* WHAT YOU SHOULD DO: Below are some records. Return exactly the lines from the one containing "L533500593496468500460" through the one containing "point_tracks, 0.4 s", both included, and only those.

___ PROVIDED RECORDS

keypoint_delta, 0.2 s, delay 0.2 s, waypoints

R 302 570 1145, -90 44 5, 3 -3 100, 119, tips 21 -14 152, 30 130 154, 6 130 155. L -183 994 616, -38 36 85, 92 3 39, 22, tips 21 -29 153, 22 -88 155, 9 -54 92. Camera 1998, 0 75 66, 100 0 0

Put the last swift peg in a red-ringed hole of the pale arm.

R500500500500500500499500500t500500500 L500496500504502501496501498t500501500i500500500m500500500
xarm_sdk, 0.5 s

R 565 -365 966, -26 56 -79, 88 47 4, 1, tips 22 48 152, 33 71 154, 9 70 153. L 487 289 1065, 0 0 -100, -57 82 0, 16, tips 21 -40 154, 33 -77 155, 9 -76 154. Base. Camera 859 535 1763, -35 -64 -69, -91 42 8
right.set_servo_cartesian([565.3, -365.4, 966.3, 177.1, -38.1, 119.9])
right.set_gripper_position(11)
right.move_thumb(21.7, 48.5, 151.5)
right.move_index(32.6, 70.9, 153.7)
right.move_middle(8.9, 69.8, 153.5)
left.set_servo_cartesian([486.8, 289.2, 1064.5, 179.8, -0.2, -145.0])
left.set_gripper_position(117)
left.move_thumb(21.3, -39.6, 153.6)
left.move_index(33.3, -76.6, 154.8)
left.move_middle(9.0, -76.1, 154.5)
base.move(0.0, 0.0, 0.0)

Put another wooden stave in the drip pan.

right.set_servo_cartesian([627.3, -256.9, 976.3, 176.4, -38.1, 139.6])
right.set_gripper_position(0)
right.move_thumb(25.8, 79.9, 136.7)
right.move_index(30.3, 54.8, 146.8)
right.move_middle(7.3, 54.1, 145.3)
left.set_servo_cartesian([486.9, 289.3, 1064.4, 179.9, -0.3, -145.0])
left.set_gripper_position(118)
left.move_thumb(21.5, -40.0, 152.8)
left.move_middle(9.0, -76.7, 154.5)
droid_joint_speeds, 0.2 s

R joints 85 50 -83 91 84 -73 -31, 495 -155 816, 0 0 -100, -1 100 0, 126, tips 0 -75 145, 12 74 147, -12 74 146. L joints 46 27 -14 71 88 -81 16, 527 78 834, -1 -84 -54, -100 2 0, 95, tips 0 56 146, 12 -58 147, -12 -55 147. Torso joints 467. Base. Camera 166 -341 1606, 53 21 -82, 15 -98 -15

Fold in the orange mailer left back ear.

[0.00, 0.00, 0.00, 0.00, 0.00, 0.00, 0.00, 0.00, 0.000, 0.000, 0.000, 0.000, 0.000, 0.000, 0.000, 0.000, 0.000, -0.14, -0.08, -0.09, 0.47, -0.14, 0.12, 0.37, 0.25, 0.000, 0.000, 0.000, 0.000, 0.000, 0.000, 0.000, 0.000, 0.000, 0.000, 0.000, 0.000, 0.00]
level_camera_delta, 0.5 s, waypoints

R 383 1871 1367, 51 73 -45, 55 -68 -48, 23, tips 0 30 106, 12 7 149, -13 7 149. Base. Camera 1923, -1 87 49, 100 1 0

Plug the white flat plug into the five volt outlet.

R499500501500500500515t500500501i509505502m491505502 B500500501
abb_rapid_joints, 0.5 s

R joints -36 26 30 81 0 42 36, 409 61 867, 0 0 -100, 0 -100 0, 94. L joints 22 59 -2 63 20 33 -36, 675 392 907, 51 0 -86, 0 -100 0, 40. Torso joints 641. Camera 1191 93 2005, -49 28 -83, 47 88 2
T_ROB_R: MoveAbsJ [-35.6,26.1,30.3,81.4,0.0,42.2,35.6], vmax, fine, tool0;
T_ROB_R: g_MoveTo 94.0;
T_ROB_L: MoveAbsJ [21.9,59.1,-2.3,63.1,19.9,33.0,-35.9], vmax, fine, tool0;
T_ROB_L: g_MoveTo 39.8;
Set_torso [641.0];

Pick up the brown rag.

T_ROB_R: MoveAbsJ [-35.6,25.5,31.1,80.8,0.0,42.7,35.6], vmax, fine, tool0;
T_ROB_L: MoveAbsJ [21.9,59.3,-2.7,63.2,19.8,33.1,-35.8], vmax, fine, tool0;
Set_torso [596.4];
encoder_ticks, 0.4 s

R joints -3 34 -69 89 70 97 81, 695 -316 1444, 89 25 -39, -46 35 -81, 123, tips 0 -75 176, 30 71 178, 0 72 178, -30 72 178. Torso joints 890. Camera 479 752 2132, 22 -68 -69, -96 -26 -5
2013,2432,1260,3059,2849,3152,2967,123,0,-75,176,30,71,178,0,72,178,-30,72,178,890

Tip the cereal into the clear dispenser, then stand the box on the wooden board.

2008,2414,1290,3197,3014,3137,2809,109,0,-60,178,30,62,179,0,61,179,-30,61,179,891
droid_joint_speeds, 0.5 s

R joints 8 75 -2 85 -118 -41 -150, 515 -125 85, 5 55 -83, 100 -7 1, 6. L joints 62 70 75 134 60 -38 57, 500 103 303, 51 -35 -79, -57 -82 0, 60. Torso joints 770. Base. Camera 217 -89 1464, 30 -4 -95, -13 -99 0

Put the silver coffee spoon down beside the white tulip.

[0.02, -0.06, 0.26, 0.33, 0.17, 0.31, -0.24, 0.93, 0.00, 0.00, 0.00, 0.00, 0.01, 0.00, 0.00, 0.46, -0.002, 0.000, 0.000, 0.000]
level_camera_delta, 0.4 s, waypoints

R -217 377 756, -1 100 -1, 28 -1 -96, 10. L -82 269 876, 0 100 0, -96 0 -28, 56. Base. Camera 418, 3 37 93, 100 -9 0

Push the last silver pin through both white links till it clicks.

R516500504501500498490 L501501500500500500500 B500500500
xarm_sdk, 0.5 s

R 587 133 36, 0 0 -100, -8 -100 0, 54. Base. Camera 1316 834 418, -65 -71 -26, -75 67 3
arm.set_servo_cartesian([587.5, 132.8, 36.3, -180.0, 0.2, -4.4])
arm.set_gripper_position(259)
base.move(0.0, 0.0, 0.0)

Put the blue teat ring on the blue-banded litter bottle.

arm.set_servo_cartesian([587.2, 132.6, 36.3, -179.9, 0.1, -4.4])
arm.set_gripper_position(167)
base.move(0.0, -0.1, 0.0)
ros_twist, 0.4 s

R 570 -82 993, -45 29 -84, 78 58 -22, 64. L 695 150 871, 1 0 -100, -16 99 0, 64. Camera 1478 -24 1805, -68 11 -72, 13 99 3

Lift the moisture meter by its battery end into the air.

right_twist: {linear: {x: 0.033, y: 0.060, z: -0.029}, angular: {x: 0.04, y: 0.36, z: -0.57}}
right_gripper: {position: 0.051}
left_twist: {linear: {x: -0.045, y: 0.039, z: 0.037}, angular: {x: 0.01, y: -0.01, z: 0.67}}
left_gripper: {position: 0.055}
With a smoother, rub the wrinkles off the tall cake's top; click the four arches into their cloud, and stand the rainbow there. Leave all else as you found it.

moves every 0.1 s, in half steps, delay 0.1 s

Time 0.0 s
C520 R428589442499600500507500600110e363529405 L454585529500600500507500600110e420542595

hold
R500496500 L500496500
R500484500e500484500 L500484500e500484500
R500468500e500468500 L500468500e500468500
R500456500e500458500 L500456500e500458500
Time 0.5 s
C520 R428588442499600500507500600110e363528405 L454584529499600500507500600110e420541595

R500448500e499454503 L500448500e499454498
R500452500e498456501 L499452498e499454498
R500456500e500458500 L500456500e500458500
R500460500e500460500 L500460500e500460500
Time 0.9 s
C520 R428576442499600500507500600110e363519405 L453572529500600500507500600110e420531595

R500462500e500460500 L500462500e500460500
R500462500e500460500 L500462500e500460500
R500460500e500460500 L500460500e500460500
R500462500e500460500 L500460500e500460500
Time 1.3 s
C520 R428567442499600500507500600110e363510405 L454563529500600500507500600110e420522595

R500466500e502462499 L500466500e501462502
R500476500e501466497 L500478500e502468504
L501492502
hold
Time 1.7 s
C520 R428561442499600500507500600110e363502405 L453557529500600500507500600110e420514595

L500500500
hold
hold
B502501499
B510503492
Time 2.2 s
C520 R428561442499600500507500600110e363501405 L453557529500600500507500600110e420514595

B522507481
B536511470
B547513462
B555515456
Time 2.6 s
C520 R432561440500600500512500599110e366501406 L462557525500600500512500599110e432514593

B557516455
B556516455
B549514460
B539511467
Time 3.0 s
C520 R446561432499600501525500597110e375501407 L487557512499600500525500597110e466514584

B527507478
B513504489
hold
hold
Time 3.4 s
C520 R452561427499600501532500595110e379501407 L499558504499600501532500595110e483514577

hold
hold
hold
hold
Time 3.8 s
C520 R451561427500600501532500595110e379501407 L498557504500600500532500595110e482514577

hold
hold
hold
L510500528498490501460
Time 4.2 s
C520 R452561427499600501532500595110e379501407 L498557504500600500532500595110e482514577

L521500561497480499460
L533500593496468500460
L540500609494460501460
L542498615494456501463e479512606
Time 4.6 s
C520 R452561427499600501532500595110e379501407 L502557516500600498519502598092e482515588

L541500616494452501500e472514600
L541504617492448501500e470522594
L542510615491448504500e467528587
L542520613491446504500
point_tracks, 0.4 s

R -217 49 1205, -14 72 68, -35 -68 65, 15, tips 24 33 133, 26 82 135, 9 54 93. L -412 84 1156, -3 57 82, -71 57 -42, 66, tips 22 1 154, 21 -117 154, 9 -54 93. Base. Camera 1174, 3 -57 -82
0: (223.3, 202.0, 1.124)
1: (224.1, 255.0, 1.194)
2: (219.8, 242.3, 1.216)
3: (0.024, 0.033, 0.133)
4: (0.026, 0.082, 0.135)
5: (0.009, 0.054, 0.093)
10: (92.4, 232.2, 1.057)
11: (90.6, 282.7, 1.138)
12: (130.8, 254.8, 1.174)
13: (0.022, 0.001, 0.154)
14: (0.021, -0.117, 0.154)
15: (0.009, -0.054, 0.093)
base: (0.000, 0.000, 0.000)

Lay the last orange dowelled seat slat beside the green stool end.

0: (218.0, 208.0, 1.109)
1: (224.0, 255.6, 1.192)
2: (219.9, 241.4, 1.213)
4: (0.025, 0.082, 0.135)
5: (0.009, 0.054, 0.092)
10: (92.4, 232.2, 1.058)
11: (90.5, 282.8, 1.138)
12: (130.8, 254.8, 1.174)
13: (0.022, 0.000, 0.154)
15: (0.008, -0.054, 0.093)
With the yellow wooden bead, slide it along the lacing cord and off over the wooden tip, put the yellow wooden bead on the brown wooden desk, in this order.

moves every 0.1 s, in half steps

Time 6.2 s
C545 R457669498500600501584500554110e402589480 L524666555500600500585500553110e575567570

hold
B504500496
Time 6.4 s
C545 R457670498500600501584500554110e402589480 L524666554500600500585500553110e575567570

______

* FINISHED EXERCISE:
L533500593496468500460
L540500609494460501460
L542498615494456501463e479512606
Time 4.6 s
C520 R452561427499600501532500595110e379501407 L502557516500600498519502598092e482515588

L541500616494452501500e472514600
L541504617492448501500e470522594
L542510615491448504500e467528587
L542520613491446504500
point_tracks, 0.4 s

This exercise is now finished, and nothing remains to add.